Наташа посмотрела в мою сторону. Будто и не узнала меня – лицо под вуалью осталось непроницаемым. Когда мы с Мэллори приехали на кладбище, я видел на улице ее любовника. Тот стоял с другими водителями и тайком покуривал сигарету. Даже теперь этот парень больше смахивал на шофера Наташи, чем на ее мужчину. Дался он мне, с раздражением подумал я.
– Кем были мы друг для друга, тем мы и останемся, – повторил капитан, и его голос взлетел под высокие своды часовни. – Зовите меня старым привычным именем. Говорите со мной так же просто, как говорили всегда. Не меняйте интонаций. Не принуждайте себя носить маску скорби.
Мэллори наклонился ко мне и беззвучно шепнул:
– Смотрите.
Салман Хан плакал. Я не видел его лица, но плечи индийца вздрагивали. Он закрыл лицо руками. Бен Кинг медленно повернулся к нему, сочувственно сказал что-то на ухо и продолжил слушать своего брата. Гай Филипс наблюдал за этой сценой с холодным безразличием.

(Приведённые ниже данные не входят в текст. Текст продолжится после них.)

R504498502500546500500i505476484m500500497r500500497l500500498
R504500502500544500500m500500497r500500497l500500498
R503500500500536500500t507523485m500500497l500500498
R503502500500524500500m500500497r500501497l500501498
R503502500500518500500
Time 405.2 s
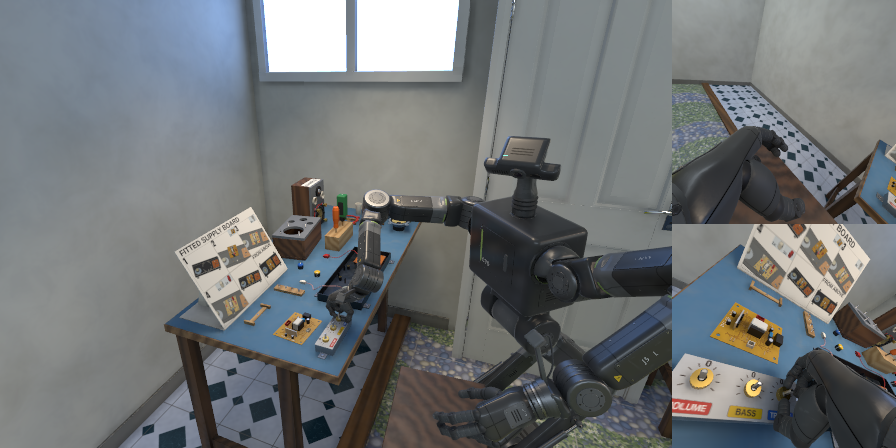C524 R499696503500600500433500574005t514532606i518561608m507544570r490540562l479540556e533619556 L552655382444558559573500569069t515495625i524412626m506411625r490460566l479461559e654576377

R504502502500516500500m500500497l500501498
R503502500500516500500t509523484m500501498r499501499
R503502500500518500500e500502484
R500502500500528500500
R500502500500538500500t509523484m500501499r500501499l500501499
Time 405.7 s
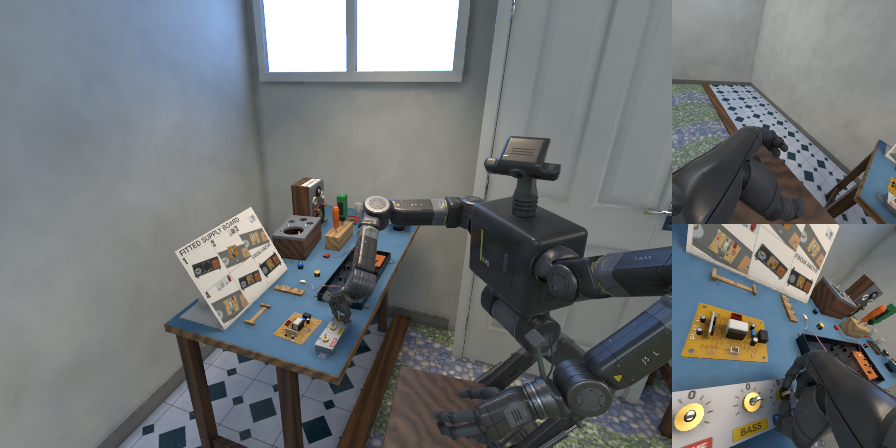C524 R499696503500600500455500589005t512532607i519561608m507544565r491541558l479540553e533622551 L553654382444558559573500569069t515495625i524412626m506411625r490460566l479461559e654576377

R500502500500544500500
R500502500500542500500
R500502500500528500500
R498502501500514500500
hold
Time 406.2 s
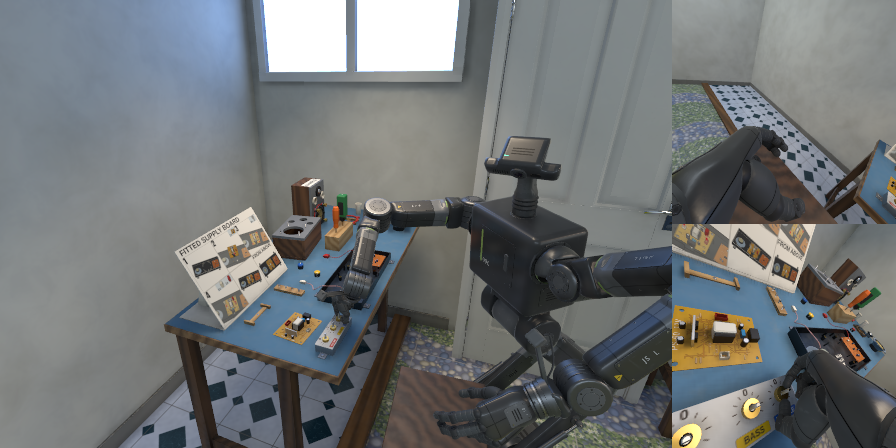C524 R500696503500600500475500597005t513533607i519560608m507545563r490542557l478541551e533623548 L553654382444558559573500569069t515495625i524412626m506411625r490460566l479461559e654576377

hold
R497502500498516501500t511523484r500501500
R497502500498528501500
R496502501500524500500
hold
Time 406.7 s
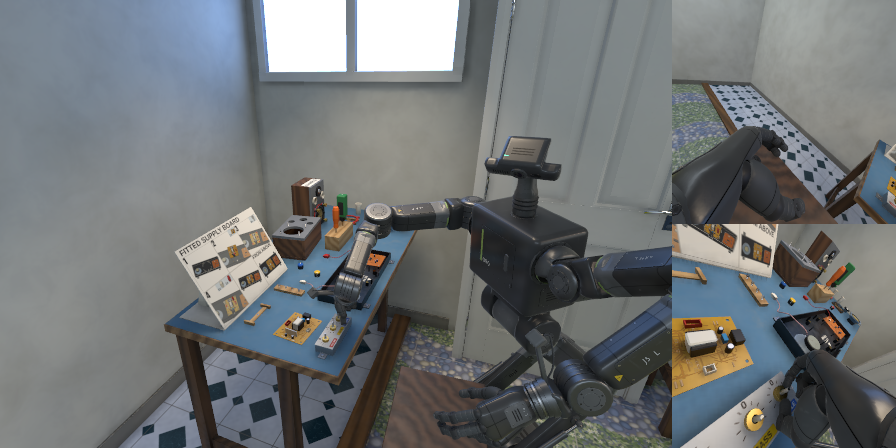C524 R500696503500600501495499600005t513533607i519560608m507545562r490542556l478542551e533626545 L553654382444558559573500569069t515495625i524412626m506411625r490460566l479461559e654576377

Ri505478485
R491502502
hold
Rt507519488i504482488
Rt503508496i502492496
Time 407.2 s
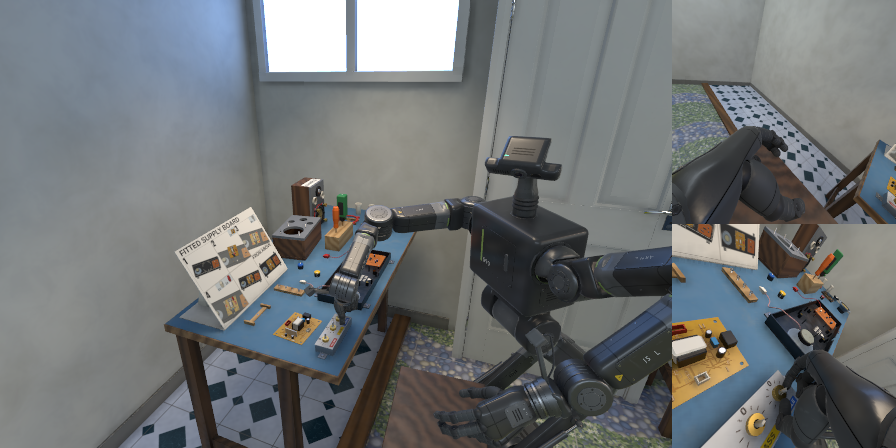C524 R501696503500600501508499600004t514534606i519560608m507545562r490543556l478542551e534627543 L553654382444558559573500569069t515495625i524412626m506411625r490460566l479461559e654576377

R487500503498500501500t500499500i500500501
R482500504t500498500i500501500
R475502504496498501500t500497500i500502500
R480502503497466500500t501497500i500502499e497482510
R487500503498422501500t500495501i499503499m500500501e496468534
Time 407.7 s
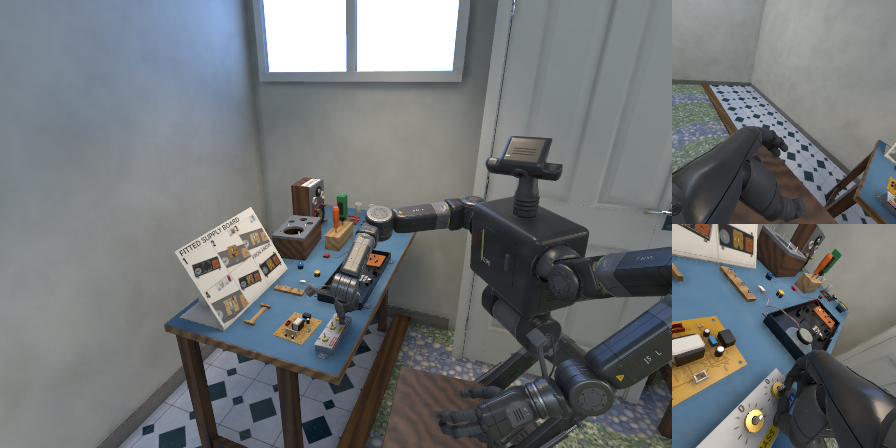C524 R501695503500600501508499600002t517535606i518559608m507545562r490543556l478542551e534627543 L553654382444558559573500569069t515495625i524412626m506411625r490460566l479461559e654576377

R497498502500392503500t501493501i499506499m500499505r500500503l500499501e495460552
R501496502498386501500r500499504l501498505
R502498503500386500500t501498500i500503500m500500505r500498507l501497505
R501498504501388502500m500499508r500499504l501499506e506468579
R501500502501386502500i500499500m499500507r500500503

Хан смахнул слезы и, кажется, перестал рыдать.
– Жизнь все та же, какой была всегда, – сказал капитан Кинг, и я заметил, как по его красивому израненному лицу скользнула улыбка. – Она осталась прежней, ее течение не прервалось. Почему я должен исчезнуть из ваших мыслей, когда исчезаю с глаз?
Он сделал паузу.
– Я жду вас где-то поблизости, я рядом.
Кинг сложил листок.
– И все хорошо, – закончил он.
Я оглядел собравшихся в часовне мужчин и женщин. Почти все они были молодыми, лет тридцати. Некоторые взяли с собой детей. Лица у всех были бледные, потрясенные безвременной и жестокой смертью ровесника.
Капитан Кинг вернулся на место. Говорил теперь викарий:
– Приидите, благословенные отца моего, наследуйте царство, уготованное вам от создания мира.
У Хьюго Бака было много друзей, но в конце службы у гроба встали четверо мужчин из первого ряда. И тогда я впервые смог рассмотреть их как следует.
Салман Хан, подтянутый процветающий предприниматель, уже взял себя в руки, но горечь утраты его словно придавила.
Гай Филипс оказался румяным здоровяком. Верхняя пуговица на рубашке расстегнута, взгляд сонный и, пожалуй, немного скучающий, на лице – сеточки кровеносных сосудов, что появляются у пьяниц с двадцатилетним стажем. Он напоминал тренера, какими их изображают в голливудских фильмах, – в нем чувствовалась точно такая же благодушная жестокость.
Серьезный и сдержанный Бен Кинг производил сильное впечатление. Лицо у него было гладким, без шрамов, и оттого брат-близнец, Нэд, казался его отражением в кривом зеркале.
По команде Бена Кинга четверо мужчин встали у гроба: близнецы впереди, Хан и Филипс сзади. Снова команда; они присели, сцепили руки и встали как один, подняв гроб на плечи. Группа медленно двинулась по проходу, следом шли родители и вдова Бака.
Играла музыка. Люди всхлипывали, в том числе и Салман Хан. Видимо, горе переполнило его, когда на плечо легла тяжкая ноша, и на этот раз ни один из друзей не стал ему мешать. Прослезились в часовне многие, оплакивая покойника или собственную жизнь. Наташа смотрела прямо перед собой. Она прошла мимо, даже не взглянув на меня, и ее зеленые глаза под вуалью остались сухими.
У выхода из часовни стояла моложавая блондинка, судя по виду – бывалая наездница. Она раздавала красные розы. Мы с Мэллори держались в стороне, пропуская толпу, и вышли позже всех, когда ни женщины, ни роз уже не было, а все собравшиеся направлялись к могиле.